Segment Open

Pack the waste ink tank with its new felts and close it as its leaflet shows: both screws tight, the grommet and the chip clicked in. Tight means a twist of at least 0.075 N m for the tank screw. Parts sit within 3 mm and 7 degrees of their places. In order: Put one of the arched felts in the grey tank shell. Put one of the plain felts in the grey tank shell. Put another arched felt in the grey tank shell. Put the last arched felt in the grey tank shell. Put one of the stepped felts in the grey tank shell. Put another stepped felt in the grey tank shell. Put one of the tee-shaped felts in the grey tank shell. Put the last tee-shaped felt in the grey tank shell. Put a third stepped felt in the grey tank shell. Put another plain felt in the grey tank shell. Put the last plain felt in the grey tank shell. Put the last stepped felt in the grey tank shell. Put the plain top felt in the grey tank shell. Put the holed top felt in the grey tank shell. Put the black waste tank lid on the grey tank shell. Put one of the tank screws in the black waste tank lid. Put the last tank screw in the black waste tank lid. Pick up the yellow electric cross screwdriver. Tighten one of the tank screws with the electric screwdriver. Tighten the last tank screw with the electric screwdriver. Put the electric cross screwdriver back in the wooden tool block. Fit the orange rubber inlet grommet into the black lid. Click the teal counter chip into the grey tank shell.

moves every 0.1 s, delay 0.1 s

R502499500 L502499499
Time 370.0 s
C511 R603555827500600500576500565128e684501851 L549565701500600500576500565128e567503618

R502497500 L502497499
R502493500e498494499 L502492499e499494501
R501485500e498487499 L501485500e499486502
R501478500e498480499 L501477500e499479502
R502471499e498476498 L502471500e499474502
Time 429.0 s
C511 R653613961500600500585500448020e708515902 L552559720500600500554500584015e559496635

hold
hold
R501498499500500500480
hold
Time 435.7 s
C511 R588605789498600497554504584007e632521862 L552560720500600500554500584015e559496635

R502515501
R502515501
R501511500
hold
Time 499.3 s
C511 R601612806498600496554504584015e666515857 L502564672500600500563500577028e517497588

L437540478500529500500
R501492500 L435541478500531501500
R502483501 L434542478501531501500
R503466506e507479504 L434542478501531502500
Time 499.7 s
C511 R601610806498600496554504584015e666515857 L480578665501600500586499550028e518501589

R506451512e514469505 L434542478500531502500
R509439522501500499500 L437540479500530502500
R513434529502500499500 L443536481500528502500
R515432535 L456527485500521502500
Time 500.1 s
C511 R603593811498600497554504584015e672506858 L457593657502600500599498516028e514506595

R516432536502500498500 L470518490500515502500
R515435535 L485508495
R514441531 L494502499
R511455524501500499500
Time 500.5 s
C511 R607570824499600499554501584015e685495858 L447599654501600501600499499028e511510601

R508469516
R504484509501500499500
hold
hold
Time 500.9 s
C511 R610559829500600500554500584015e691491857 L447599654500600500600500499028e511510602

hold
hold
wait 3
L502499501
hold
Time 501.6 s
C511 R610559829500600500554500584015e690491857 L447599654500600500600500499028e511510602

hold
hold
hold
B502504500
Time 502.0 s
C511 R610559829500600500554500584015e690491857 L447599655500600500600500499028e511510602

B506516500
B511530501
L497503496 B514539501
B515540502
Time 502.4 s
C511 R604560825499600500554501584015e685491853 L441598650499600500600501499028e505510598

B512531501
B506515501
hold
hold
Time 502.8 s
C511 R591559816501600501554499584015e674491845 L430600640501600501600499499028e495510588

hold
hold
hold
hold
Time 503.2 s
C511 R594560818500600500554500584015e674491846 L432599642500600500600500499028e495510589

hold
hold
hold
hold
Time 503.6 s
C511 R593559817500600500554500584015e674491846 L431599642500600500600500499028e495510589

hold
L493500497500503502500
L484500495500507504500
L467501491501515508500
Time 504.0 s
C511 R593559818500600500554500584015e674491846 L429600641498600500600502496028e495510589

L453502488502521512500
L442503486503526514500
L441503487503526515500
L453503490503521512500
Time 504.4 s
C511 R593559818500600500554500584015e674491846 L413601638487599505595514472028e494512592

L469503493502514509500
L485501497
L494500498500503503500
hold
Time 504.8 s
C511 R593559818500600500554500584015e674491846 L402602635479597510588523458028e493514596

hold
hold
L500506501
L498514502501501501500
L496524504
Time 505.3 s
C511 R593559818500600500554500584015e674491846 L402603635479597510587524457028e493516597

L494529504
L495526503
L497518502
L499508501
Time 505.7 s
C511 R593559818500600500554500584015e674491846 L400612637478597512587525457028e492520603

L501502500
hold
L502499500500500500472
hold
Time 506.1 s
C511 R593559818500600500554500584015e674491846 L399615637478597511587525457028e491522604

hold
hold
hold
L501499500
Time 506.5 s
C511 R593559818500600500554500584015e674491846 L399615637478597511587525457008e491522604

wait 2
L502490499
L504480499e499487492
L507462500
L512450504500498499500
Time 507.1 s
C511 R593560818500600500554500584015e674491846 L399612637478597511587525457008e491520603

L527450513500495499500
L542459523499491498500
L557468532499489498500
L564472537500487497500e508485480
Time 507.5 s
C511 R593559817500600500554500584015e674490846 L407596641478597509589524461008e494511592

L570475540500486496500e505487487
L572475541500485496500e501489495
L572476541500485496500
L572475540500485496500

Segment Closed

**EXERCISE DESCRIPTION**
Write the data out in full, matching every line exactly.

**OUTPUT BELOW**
Pack the waste ink tank with its new felts and close it as its leaflet shows: both screws tight, the grommet and the chip clicked in. Tight means a twist of at least 0.075 N m for the tank screw. Parts sit within 3 mm and 7 degrees of their places. In order: Put one of the arched felts in the grey tank shell. Put one of the plain felts in the grey tank shell. Put another arched felt in the grey tank shell. Put the last arched felt in the grey tank shell. Put one of the stepped felts in the grey tank shell. Put another stepped felt in the grey tank shell. Put one of the tee-shaped felts in the grey tank shell. Put the last tee-shaped felt in the grey tank shell. Put a third stepped felt in the grey tank shell. Put another plain felt in the grey tank shell. Put the last plain felt in the grey tank shell. Put the last stepped felt in the grey tank shell. Put the plain top felt in the grey tank shell. Put the holed top felt in the grey tank shell. Put the black waste tank lid on the grey tank shell. Put one of the tank screws in the black waste tank lid. Put the last tank screw in the black waste tank lid. Pick up the yellow electric cross screwdriver. Tighten one of the tank screws with the electric screwdriver. Tighten the last tank screw with the electric screwdriver. Put the electric cross screwdriver back in the wooden tool block. Fit the orange rubber inlet grommet into the black lid. Click the teal counter chip into the grey tank shell.

moves every 0.1 s, delay 0.1 s

R502499500 L502499499
Time 370.0 s
C511 R603555827500600500576500565128e684501851 L549565701500600500576500565128e567503618

R502497500 L502497499
R502493500e498494499 L502492499e499494501
R501485500e498487499 L501485500e499486502
R501478500e498480499 L501477500e499479502
R502471499e498476498 L502471500e499474502
Time 429.0 s
C511 R653613961500600500585500448020e708515902 L552559720500600500554500584015e559496635

hold
hold
R501498499500500500480
hold
Time 435.7 s
C511 R588605789498600497554504584007e632521862 L552560720500600500554500584015e559496635

R502515501
R502515501
R501511500
hold
Time 499.3 s
C511 R601612806498600496554504584015e666515857 L502564672500600500563500577028e517497588

L437540478500529500500
R501492500 L435541478500531501500
R502483501 L434542478501531501500
R503466506e507479504 L434542478501531502500
Time 499.7 s
C511 R601610806498600496554504584015e666515857 L480578665501600500586499550028e518501589

R506451512e514469505 L434542478500531502500
R509439522501500499500 L437540479500530502500
R513434529502500499500 L443536481500528502500
R515432535 L456527485500521502500
Time 500.1 s
C511 R603593811498600497554504584015e672506858 L457593657502600500599498516028e514506595

R516432536502500498500 L470518490500515502500
R515435535 L485508495
R514441531 L494502499
R511455524501500499500
Time 500.5 s
C511 R607570824499600499554501584015e685495858 L447599654501600501600499499028e511510601

R508469516
R504484509501500499500
hold
hold
Time 500.9 s
C511 R610559829500600500554500584015e691491857 L447599654500600500600500499028e511510602

hold
hold
wait 3
L502499501
hold
Time 501.6 s
C511 R610559829500600500554500584015e690491857 L447599654500600500600500499028e511510602

hold
hold
hold
B502504500
Time 502.0 s
C511 R610559829500600500554500584015e690491857 L447599655500600500600500499028e511510602

B506516500
B511530501
L497503496 B514539501
B515540502
Time 502.4 s
C511 R604560825499600500554501584015e685491853 L441598650499600500600501499028e505510598

B512531501
B506515501
hold
hold
Time 502.8 s
C511 R591559816501600501554499584015e674491845 L430600640501600501600499499028e495510588

hold
hold
hold
hold
Time 503.2 s
C511 R594560818500600500554500584015e674491846 L432599642500600500600500499028e495510589

hold
hold
hold
hold
Time 503.6 s
C511 R593559817500600500554500584015e674491846 L431599642500600500600500499028e495510589

hold
L493500497500503502500
L484500495500507504500
L467501491501515508500
Time 504.0 s
C511 R593559818500600500554500584015e674491846 L429600641498600500600502496028e495510589

L453502488502521512500
L442503486503526514500
L441503487503526515500
L453503490503521512500
Time 504.4 s
C511 R593559818500600500554500584015e674491846 L413601638487599505595514472028e494512592

L469503493502514509500
L485501497
L494500498500503503500
hold
Time 504.8 s
C511 R593559818500600500554500584015e674491846 L402602635479597510588523458028e493514596

hold
hold
L500506501
L498514502501501501500
L496524504
Time 505.3 s
C511 R593559818500600500554500584015e674491846 L402603635479597510587524457028e493516597

L494529504
L495526503
L497518502
L499508501
Time 505.7 s
C511 R593559818500600500554500584015e674491846 L400612637478597512587525457028e492520603

L501502500
hold
L502499500500500500472
hold
Time 506.1 s
C511 R593559818500600500554500584015e674491846 L399615637478597511587525457028e491522604

hold
hold
hold
L501499500
Time 506.5 s
C511 R593559818500600500554500584015e674491846 L399615637478597511587525457008e491522604

wait 2
L502490499
L504480499e499487492
L507462500
L512450504500498499500
Time 507.1 s
C511 R593560818500600500554500584015e674491846 L399612637478597511587525457008e491520603

L527450513500495499500
L542459523499491498500
L557468532499489498500
L564472537500487497500e508485480
Time 507.5 s
C511 R593559817500600500554500584015e674490846 L407596641478597509589524461008e494511592

L570475540500486496500e505487487
L572475541500485496500e501489495
L572476541500485496500
L572475540500485496500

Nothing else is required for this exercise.